Vengo ai fatti. Il villino ad Alatri, progettato e portato a compimento nel 2013, risponde ad una precisa istanza della committenza: “una casa aperta verso le montagne, ma contemporaneamente un luogo intimo e raccolto” compatibilmente e in ottemperanza alle “necessità” del luogo. Risponde a questa richiesta un edificio che copre una superficie complessiva di 170 metri quadri al piano rialzato – piano nobile diremmo noi – con ampia cucina, pranzo, soggiorno e i letti nel numero necessario.
Il progetto sviluppa primariamente il tema del rapporto pieni/vuoti, in sintesi del duale, che a sua volta si declina secondo tematiche diverse. Nei rapporti con l’ambiente: la cittadella, all’apparenza fortificata ma che si apre al paesaggio mediante un sistema complesso di aggetti (logge, balconi, sporti di tetto, alla maniera di un quadro di Mondrian); nei rapporti con l’edificio – di contro – sviluppa il tema del “pozzo”, secondo il quale lo spazio interno si struttura intorno al vuoto della scala interna, che come un attrattore – certamente non caotico – chiama a sé i diversi luoghi nei quali si articola lo spazio medesimo.
La loggia del fronte nord rivolto verso la valle (foto ©Moreno Maggi)
Dualità chiaramente avvertibile nel difficile ma risolto rapporto fra la calma del “nido familiare” – ordinato – e l’apparente disordine delle “facce” esterne – in particolare mi piace il prospetto della “zona giorno”, prospetto Ovest, disegnato non senza un rimando alla casa progettata da Luis Kahn per Margaret Esherick nel 1961 – che si presentano diverse l’una dall’altra con infiniti rimandi alla Storia. Cito a caso, non senza evidenza documentale e con chiaro riferimento alla “Scuola Romana” alla quale Lisi appartiene di diritto: Gaetano Minnucci, via Carini, nel 1928; Umberto Travaglio e Attilia Vaglieri, tre villini degli anni ‘30 al viale Aventino, due dei quali improvvidamente demoliti; Mario Marchi, palazzina Federici del 1938; e ancora: Vincenzo Monaco e Amedeo Luccichenti, in via San Valentino (1948-50); Luigi Pellegrin, in via Francesco Mengotti, anni ‘50; Mario Paniconi e Giulio Pediconi, a villa Balestra e – per chiudere una lista che si farebbe troppo lunga – Pietro Sforza, in via B. Oriani 67, negli anni ‘30.

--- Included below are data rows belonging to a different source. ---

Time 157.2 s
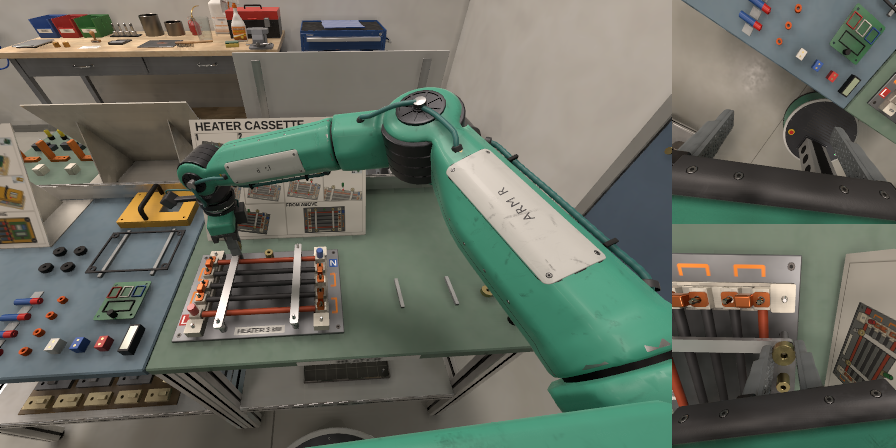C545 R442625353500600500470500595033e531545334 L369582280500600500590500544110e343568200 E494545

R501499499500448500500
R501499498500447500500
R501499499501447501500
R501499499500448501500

La terrazza che immette all´ingresso principale è protetta da frangisole (foto ©Moreno Maggi)
Intendo dunque quello straordinario momento culturale nel quale le istanze storiche non erano andate smarrite del tutto, legando Tradizione e Modernità in una composizione semplice ma non corriva di volumi, insieme ad un corretto funzionamento delle piante (funzionamento, non funzionalismo) che a cavallo fra l’existenz minimo e il “gran lusso” ci consegnarono piccoli capolavori, sommariamente “giustiziati” in nome di una incompresa modernità. Su questa linea lavora Lisi, nel solco dei Maestri. E non posso che compiacermene.
Dall´alto, la zona giorno caratterizzata da grandi aperture panoramiche e la scala protetta da parapetti in vetro (foto ©Moreno Maggi).